The Step-Up Parent

It’s the day after Father’s Day, but I don’t believe honoring the father in your life should be limited to just one day.

The father in my life… is my husband.

It’s easy enough to love your own flesh-and-blood children. With exception, of course. There are families who truly have no sense of loyalty or unconditional love. I work with high school students everyday, who have to fight for their parents love and attention.

But my husband is not that kind of parent.

My oldest son, my husband’s stepson, met my husband when he was just shy of three years old. My son is sweet and dynamic, and also on the autism spectrum. Which makes him absolutely brilliant, but also sometimes results in challenging moments of communication.

But my husband loves my son through it all.

He walked into a marriage with me – and my son – with eyes wide open. He embraced the unique and most frustrating role of being a stepparent; a role in which one is expected to play the part of a parent and take on all of the responsibilities associated with it, but then isn’t honored as such in our society.

Case in point – my son was with his father on Father’s Day. As he should be. But where does that leave my husband? Or my son’s stepmother, for that matter? Because my son sees me on Mother’s Day, and not her.

My husband has no legal right to my son. Should something happen to me, the ability for my husband to continue a relationship with my son, who’s now known his stepfather for the majority of his life, relies solely on the judgment of the remaining biological parent.


With our changing society and the monochrome 1950’s version shifting into a 2019 collage with every color of the rainbow, we need to consider how to honor – legally and otherwise – those heroic individuals, who take on probably one of the hardest roles someone could ever choose to play.

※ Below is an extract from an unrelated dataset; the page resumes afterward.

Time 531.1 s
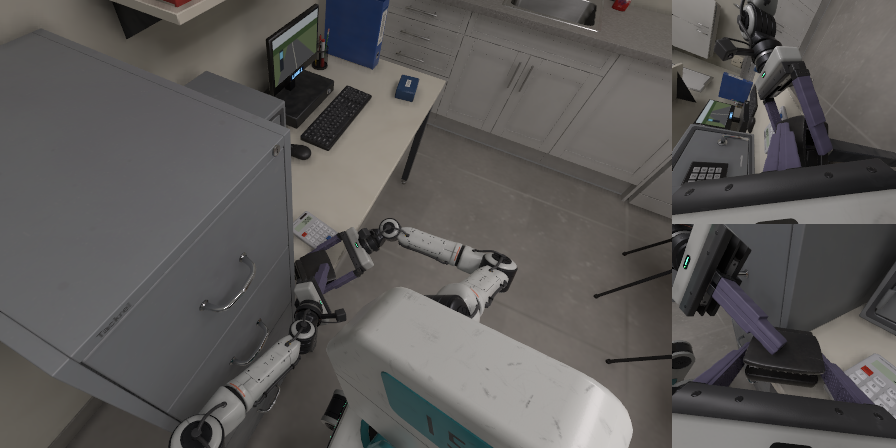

With our changing society and the monochrome 1950’s version shifting into a 2019 collage with every color of the rainbow, we need to consider how to honor – legally and otherwise – those heroic individuals, who take on probably one of the hardest roles someone could ever choose to play.

Because if being a parent is tough, try being a stepparent. It’s hard enough to step up and be a good biological parent, and that’s instinctual. I can only imagine how much harder it is to be a stepparent.

But my husband does it so well. He’s able to balance being a good father to our biological baby and good stepfather to my biological baby with someone else.

Which, in my mind, makes him the step-up parent, not just the step parent.